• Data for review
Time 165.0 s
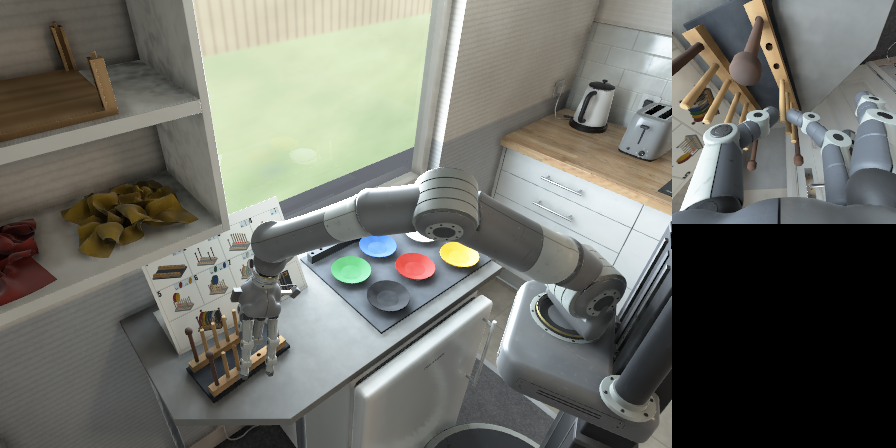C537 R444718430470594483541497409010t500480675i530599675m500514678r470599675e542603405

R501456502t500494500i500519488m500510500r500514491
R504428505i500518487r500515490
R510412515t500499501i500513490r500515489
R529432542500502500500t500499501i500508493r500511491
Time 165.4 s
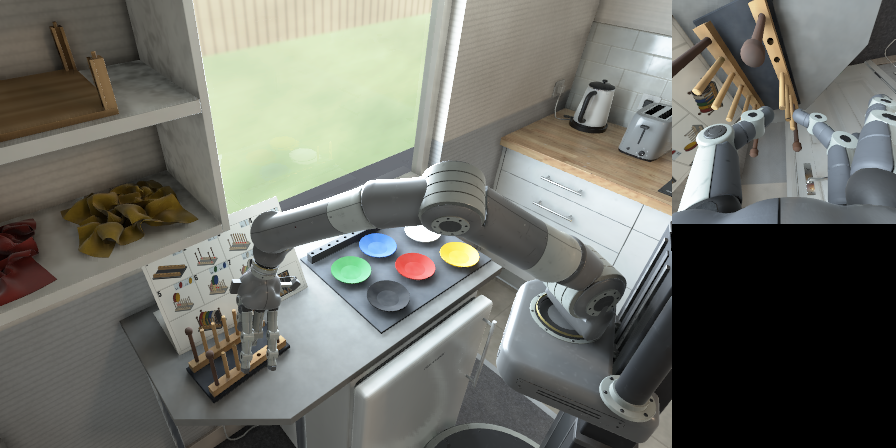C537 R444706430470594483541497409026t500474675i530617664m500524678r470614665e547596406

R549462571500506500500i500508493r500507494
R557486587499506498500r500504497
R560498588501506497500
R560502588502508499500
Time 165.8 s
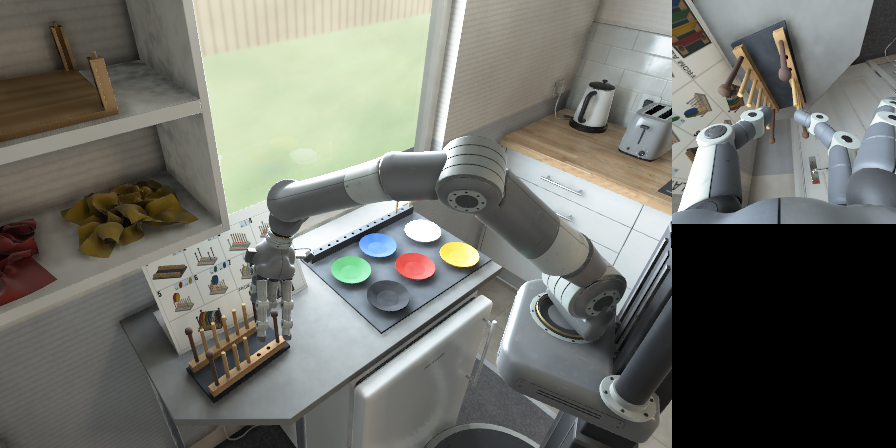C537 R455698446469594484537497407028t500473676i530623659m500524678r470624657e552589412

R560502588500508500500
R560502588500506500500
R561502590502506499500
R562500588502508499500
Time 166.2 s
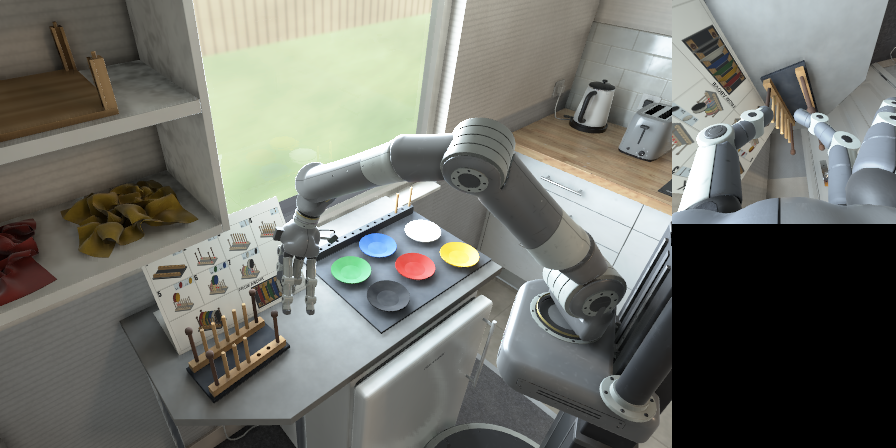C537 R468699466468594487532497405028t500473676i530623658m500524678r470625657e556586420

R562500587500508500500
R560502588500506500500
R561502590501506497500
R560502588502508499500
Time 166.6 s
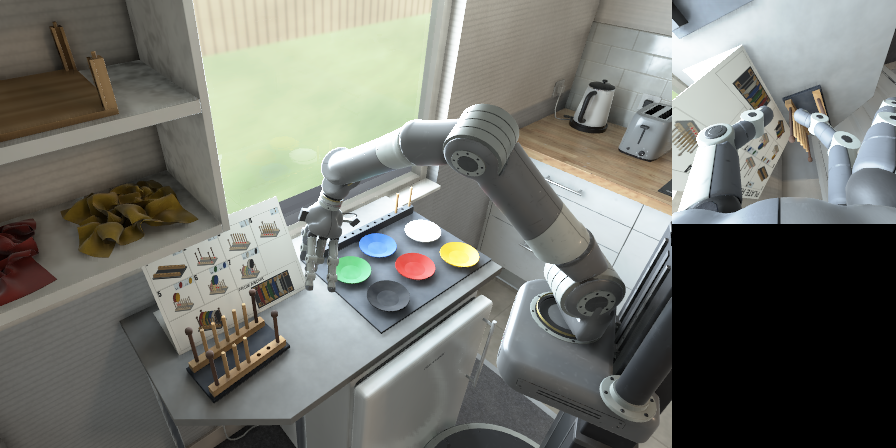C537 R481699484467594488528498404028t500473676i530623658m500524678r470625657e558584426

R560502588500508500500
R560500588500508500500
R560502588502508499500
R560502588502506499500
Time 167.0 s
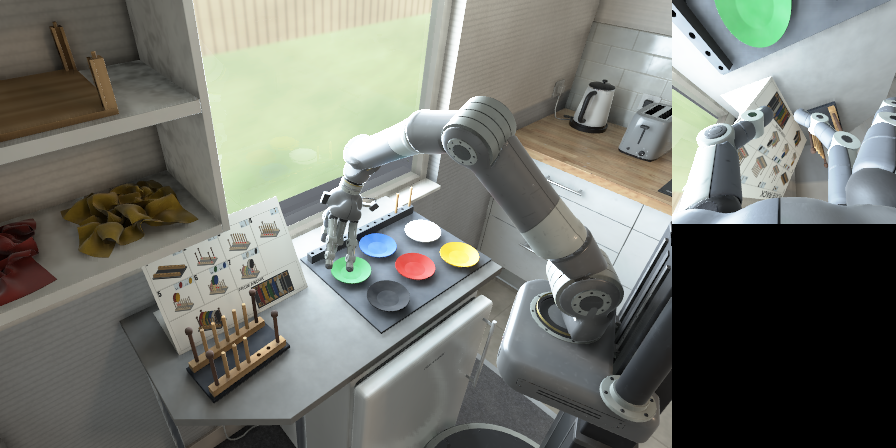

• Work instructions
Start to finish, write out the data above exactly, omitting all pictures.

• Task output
Time 165.0 s
C537 R444718430470594483541497409010t500480675i530599675m500514678r470599675e542603405

R501456502t500494500i500519488m500510500r500514491
R504428505i500518487r500515490
R510412515t500499501i500513490r500515489
R529432542500502500500t500499501i500508493r500511491
Time 165.4 s
C537 R444706430470594483541497409026t500474675i530617664m500524678r470614665e547596406

R549462571500506500500i500508493r500507494
R557486587499506498500r500504497
R560498588501506497500
R560502588502508499500
Time 165.8 s
C537 R455698446469594484537497407028t500473676i530623659m500524678r470624657e552589412

R560502588500508500500
R560502588500506500500
R561502590502506499500
R562500588502508499500
Time 166.2 s
C537 R468699466468594487532497405028t500473676i530623658m500524678r470625657e556586420

R562500587500508500500
R560502588500506500500
R561502590501506497500
R560502588502508499500
Time 166.6 s
C537 R481699484467594488528498404028t500473676i530623658m500524678r470625657e558584426

R560502588500508500500
R560500588500508500500
R560502588502508499500
R560502588502506499500
Time 167.0 s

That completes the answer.